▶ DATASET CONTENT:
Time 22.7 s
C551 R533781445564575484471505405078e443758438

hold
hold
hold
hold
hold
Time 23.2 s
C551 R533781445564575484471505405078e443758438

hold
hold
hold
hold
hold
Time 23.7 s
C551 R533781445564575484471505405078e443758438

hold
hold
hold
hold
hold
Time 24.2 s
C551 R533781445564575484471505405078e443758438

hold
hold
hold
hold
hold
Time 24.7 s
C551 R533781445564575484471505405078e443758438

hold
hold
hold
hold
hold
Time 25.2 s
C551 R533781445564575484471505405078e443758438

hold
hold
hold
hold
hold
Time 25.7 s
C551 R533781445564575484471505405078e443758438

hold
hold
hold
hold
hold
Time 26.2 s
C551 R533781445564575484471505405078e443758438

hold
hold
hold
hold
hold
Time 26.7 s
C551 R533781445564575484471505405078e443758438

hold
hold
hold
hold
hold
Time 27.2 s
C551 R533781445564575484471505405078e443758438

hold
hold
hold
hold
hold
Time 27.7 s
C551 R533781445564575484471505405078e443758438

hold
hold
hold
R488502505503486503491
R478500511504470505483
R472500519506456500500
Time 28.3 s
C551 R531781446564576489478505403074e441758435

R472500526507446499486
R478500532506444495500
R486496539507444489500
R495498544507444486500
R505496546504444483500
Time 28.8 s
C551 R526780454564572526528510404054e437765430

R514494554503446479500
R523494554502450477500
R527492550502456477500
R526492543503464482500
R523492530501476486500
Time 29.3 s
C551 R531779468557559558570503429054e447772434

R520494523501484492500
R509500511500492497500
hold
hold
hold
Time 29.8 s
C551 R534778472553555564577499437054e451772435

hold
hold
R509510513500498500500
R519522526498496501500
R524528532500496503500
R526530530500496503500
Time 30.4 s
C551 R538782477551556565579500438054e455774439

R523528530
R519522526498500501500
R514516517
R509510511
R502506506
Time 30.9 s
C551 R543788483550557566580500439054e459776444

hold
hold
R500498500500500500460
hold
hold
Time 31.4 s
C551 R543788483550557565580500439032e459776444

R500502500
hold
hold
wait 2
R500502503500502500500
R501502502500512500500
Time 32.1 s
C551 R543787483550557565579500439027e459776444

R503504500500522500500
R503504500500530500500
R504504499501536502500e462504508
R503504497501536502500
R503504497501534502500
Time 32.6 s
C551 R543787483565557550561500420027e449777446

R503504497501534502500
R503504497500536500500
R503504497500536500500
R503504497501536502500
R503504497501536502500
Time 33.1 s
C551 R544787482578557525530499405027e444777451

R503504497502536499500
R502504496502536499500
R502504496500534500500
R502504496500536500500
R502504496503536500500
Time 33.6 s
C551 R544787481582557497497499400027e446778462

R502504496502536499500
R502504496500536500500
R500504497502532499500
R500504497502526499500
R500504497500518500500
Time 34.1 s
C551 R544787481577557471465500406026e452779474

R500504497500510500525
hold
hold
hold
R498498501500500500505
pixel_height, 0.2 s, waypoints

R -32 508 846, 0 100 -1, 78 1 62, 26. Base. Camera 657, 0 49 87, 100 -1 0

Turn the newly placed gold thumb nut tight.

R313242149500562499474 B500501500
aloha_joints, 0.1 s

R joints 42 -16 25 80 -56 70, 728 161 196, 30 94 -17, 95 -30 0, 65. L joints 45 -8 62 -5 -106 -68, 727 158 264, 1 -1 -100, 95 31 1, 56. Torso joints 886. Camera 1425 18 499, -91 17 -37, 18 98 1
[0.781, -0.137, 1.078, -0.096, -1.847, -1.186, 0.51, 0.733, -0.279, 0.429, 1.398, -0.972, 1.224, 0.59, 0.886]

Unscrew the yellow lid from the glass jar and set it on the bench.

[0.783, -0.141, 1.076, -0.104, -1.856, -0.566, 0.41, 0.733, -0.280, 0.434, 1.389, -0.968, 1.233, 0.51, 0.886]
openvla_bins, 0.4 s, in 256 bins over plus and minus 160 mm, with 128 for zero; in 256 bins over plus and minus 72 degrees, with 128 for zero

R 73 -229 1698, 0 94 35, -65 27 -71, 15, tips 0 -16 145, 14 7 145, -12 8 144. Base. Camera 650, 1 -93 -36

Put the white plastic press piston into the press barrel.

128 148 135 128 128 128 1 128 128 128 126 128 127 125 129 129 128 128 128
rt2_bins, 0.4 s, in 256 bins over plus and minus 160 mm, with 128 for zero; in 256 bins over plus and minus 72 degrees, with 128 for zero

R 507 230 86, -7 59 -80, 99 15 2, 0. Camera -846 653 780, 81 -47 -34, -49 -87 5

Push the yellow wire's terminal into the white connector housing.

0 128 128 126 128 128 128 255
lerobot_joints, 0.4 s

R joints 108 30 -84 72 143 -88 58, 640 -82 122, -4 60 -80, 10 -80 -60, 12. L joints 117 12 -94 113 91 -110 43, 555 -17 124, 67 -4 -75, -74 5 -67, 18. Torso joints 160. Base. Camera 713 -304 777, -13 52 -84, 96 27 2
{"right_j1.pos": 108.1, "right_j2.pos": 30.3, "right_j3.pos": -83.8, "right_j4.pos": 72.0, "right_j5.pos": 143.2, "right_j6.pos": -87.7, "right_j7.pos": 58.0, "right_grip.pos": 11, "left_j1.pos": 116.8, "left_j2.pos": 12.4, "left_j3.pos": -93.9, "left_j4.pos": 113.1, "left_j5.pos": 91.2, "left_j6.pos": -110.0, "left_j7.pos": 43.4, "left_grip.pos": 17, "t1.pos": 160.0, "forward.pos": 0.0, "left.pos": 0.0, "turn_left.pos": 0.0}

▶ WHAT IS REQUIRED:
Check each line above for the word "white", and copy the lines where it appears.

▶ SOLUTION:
Put the white plastic press piston into the press barrel.
Push the yellow wire's terminal into the white connector housing.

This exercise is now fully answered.